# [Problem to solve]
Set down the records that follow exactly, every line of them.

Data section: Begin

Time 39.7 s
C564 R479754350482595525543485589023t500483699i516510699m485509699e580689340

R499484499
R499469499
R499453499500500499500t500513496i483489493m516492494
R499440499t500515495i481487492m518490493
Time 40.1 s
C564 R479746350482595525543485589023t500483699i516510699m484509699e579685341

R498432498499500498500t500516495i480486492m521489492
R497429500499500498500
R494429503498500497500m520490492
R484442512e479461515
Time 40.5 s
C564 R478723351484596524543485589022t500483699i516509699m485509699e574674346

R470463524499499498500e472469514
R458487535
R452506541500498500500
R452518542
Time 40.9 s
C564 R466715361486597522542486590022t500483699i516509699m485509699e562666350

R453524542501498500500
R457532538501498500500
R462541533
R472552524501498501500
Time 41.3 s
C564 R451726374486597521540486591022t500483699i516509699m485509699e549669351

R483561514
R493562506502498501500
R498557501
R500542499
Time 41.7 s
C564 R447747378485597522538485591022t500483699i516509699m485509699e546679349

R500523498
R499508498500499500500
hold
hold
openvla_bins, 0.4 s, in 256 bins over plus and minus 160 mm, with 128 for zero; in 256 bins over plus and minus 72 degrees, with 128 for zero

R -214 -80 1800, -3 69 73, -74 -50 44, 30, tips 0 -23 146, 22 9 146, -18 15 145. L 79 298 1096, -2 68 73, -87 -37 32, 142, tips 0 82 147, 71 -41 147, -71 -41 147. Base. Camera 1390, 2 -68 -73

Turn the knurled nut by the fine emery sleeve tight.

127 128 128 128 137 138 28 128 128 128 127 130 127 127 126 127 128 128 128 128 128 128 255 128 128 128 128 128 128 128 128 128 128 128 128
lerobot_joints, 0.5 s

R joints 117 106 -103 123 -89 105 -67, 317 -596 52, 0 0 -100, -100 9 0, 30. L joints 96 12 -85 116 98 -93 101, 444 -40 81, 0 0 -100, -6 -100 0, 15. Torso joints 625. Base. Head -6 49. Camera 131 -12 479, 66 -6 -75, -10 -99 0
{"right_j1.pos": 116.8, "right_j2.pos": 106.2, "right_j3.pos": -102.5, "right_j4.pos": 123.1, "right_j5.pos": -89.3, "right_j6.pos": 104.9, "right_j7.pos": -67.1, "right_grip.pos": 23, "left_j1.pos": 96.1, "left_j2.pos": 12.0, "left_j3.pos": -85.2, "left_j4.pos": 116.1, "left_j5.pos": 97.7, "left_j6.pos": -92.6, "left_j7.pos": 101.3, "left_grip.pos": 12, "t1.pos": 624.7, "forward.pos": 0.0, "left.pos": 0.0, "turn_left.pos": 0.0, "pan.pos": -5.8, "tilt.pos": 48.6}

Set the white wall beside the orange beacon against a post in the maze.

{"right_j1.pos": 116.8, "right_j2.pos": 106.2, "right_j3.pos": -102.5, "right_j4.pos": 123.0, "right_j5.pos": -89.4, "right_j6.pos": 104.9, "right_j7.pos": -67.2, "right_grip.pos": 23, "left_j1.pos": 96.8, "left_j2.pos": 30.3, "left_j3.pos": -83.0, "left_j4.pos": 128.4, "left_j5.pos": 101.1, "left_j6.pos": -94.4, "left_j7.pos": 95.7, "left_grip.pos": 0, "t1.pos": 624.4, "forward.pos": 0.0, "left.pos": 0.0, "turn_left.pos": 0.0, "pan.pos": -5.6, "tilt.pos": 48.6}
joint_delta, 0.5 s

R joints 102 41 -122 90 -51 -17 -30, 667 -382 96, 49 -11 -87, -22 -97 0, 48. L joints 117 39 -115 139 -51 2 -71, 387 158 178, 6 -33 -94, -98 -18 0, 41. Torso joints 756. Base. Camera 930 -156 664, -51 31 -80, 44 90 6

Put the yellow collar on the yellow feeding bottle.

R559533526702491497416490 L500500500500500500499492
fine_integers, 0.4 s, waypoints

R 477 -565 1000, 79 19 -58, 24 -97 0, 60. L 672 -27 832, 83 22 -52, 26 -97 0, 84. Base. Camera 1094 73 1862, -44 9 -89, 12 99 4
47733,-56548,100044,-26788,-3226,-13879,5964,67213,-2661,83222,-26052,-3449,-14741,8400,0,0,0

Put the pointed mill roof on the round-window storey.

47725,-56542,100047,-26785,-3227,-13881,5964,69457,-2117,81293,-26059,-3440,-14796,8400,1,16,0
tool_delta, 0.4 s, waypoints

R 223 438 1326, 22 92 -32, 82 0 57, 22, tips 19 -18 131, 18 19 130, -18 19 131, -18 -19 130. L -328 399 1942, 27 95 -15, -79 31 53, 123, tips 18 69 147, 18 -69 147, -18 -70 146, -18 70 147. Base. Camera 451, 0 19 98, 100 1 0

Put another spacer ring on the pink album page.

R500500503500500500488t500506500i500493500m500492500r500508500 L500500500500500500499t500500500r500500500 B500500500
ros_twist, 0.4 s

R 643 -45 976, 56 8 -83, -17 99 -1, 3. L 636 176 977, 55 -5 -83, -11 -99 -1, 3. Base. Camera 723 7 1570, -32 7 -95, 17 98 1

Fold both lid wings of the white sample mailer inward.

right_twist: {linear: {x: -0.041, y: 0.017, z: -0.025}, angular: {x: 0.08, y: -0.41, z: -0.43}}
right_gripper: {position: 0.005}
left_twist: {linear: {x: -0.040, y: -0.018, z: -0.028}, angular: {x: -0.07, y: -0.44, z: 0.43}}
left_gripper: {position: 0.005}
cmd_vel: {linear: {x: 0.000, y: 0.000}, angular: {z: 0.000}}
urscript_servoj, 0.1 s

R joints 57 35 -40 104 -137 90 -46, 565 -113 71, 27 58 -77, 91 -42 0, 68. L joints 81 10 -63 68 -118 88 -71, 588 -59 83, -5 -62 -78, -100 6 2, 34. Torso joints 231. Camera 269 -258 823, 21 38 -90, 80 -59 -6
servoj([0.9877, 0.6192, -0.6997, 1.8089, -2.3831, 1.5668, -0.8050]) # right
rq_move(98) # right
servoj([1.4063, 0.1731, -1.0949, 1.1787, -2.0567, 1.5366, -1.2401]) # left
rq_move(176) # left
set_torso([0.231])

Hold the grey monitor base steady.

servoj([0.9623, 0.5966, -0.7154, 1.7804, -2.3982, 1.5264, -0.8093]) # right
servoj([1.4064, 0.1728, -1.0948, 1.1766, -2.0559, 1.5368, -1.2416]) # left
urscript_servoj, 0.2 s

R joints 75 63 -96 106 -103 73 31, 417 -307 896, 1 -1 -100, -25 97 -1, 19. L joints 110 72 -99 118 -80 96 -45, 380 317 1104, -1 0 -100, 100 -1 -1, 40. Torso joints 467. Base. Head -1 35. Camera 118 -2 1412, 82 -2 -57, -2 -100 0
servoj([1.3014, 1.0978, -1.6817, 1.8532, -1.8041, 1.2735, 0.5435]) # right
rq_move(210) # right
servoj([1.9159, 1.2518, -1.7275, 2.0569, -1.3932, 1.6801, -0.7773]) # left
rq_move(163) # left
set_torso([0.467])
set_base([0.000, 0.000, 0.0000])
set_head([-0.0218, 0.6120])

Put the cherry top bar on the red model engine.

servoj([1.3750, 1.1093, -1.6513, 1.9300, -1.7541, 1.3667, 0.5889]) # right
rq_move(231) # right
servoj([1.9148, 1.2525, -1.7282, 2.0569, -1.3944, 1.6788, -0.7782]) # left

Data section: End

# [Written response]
Time 39.7 s
C564 R479754350482595525543485589023t500483699i516510699m485509699e580689340

R499484499
R499469499
R499453499500500499500t500513496i483489493m516492494
R499440499t500515495i481487492m518490493
Time 40.1 s
C564 R479746350482595525543485589023t500483699i516510699m484509699e579685341

R498432498499500498500t500516495i480486492m521489492
R497429500499500498500
R494429503498500497500m520490492
R484442512e479461515
Time 40.5 s
C564 R478723351484596524543485589022t500483699i516509699m485509699e574674346

R470463524499499498500e472469514
R458487535
R452506541500498500500
R452518542
Time 40.9 s
C564 R466715361486597522542486590022t500483699i516509699m485509699e562666350

R453524542501498500500
R457532538501498500500
R462541533
R472552524501498501500
Time 41.3 s
C564 R451726374486597521540486591022t500483699i516509699m485509699e549669351

R483561514
R493562506502498501500
R498557501
R500542499
Time 41.7 s
C564 R447747378485597522538485591022t500483699i516509699m485509699e546679349

R500523498
R499508498500499500500
hold
hold
openvla_bins, 0.4 s, in 256 bins over plus and minus 160 mm, with 128 for zero; in 256 bins over plus and minus 72 degrees, with 128 for zero

R -214 -80 1800, -3 69 73, -74 -50 44, 30, tips 0 -23 146, 22 9 146, -18 15 145. L 79 298 1096, -2 68 73, -87 -37 32, 142, tips 0 82 147, 71 -41 147, -71 -41 147. Base. Camera 1390, 2 -68 -73

Turn the knurled nut by the fine emery sleeve tight.

127 128 128 128 137 138 28 128 128 128 127 130 127 127 126 127 128 128 128 128 128 128 255 128 128 128 128 128 128 128 128 128 128 128 128
lerobot_joints, 0.5 s

R joints 117 106 -103 123 -89 105 -67, 317 -596 52, 0 0 -100, -100 9 0, 30. L joints 96 12 -85 116 98 -93 101, 444 -40 81, 0 0 -100, -6 -100 0, 15. Torso joints 625. Base. Head -6 49. Camera 131 -12 479, 66 -6 -75, -10 -99 0
{"right_j1.pos": 116.8, "right_j2.pos": 106.2, "right_j3.pos": -102.5, "right_j4.pos": 123.1, "right_j5.pos": -89.3, "right_j6.pos": 104.9, "right_j7.pos": -67.1, "right_grip.pos": 23, "left_j1.pos": 96.1, "left_j2.pos": 12.0, "left_j3.pos": -85.2, "left_j4.pos": 116.1, "left_j5.pos": 97.7, "left_j6.pos": -92.6, "left_j7.pos": 101.3, "left_grip.pos": 12, "t1.pos": 624.7, "forward.pos": 0.0, "left.pos": 0.0, "turn_left.pos": 0.0, "pan.pos": -5.8, "tilt.pos": 48.6}

Set the white wall beside the orange beacon against a post in the maze.

{"right_j1.pos": 116.8, "right_j2.pos": 106.2, "right_j3.pos": -102.5, "right_j4.pos": 123.0, "right_j5.pos": -89.4, "right_j6.pos": 104.9, "right_j7.pos": -67.2, "right_grip.pos": 23, "left_j1.pos": 96.8, "left_j2.pos": 30.3, "left_j3.pos": -83.0, "left_j4.pos": 128.4, "left_j5.pos": 101.1, "left_j6.pos": -94.4, "left_j7.pos": 95.7, "left_grip.pos": 0, "t1.pos": 624.4, "forward.pos": 0.0, "left.pos": 0.0, "turn_left.pos": 0.0, "pan.pos": -5.6, "tilt.pos": 48.6}
joint_delta, 0.5 s

R joints 102 41 -122 90 -51 -17 -30, 667 -382 96, 49 -11 -87, -22 -97 0, 48. L joints 117 39 -115 139 -51 2 -71, 387 158 178, 6 -33 -94, -98 -18 0, 41. Torso joints 756. Base. Camera 930 -156 664, -51 31 -80, 44 90 6

Put the yellow collar on the yellow feeding bottle.

R559533526702491497416490 L500500500500500500499492
fine_integers, 0.4 s, waypoints

R 477 -565 1000, 79 19 -58, 24 -97 0, 60. L 672 -27 832, 83 22 -52, 26 -97 0, 84. Base. Camera 1094 73 1862, -44 9 -89, 12 99 4
47733,-56548,100044,-26788,-3226,-13879,5964,67213,-2661,83222,-26052,-3449,-14741,8400,0,0,0

Put the pointed mill roof on the round-window storey.

47725,-56542,100047,-26785,-3227,-13881,5964,69457,-2117,81293,-26059,-3440,-14796,8400,1,16,0
tool_delta, 0.4 s, waypoints

R 223 438 1326, 22 92 -32, 82 0 57, 22, tips 19 -18 131, 18 19 130, -18 19 131, -18 -19 130. L -328 399 1942, 27 95 -15, -79 31 53, 123, tips 18 69 147, 18 -69 147, -18 -70 146, -18 70 147. Base. Camera 451, 0 19 98, 100 1 0

Put another spacer ring on the pink album page.

R500500503500500500488t500506500i500493500m500492500r500508500 L500500500500500500499t500500500r500500500 B500500500
ros_twist, 0.4 s

R 643 -45 976, 56 8 -83, -17 99 -1, 3. L 636 176 977, 55 -5 -83, -11 -99 -1, 3. Base. Camera 723 7 1570, -32 7 -95, 17 98 1

Fold both lid wings of the white sample mailer inward.

right_twist: {linear: {x: -0.041, y: 0.017, z: -0.025}, angular: {x: 0.08, y: -0.41, z: -0.43}}
right_gripper: {position: 0.005}
left_twist: {linear: {x: -0.040, y: -0.018, z: -0.028}, angular: {x: -0.07, y: -0.44, z: 0.43}}
left_gripper: {position: 0.005}
cmd_vel: {linear: {x: 0.000, y: 0.000}, angular: {z: 0.000}}
urscript_servoj, 0.1 s

R joints 57 35 -40 104 -137 90 -46, 565 -113 71, 27 58 -77, 91 -42 0, 68. L joints 81 10 -63 68 -118 88 -71, 588 -59 83, -5 -62 -78, -100 6 2, 34. Torso joints 231. Camera 269 -258 823, 21 38 -90, 80 -59 -6
servoj([0.9877, 0.6192, -0.6997, 1.8089, -2.3831, 1.5668, -0.8050]) # right
rq_move(98) # right
servoj([1.4063, 0.1731, -1.0949, 1.1787, -2.0567, 1.5366, -1.2401]) # left
rq_move(176) # left
set_torso([0.231])

Hold the grey monitor base steady.

servoj([0.9623, 0.5966, -0.7154, 1.7804, -2.3982, 1.5264, -0.8093]) # right
servoj([1.4064, 0.1728, -1.0948, 1.1766, -2.0559, 1.5368, -1.2416]) # left
urscript_servoj, 0.2 s

R joints 75 63 -96 106 -103 73 31, 417 -307 896, 1 -1 -100, -25 97 -1, 19. L joints 110 72 -99 118 -80 96 -45, 380 317 1104, -1 0 -100, 100 -1 -1, 40. Torso joints 467. Base. Head -1 35. Camera 118 -2 1412, 82 -2 -57, -2 -100 0
servoj([1.3014, 1.0978, -1.6817, 1.8532, -1.8041, 1.2735, 0.5435]) # right
rq_move(210) # right
servoj([1.9159, 1.2518, -1.7275, 2.0569, -1.3932, 1.6801, -0.7773]) # left
rq_move(163) # left
set_torso([0.467])
set_base([0.000, 0.000, 0.0000])
set_head([-0.0218, 0.6120])

Put the cherry top bar on the red model engine.

servoj([1.3750, 1.1093, -1.6513, 1.9300, -1.7541, 1.3667, 0.5889]) # right
rq_move(231) # right
servoj([1.9148, 1.2525, -1.7282, 2.0569, -1.3944, 1.6788, -0.7782]) # left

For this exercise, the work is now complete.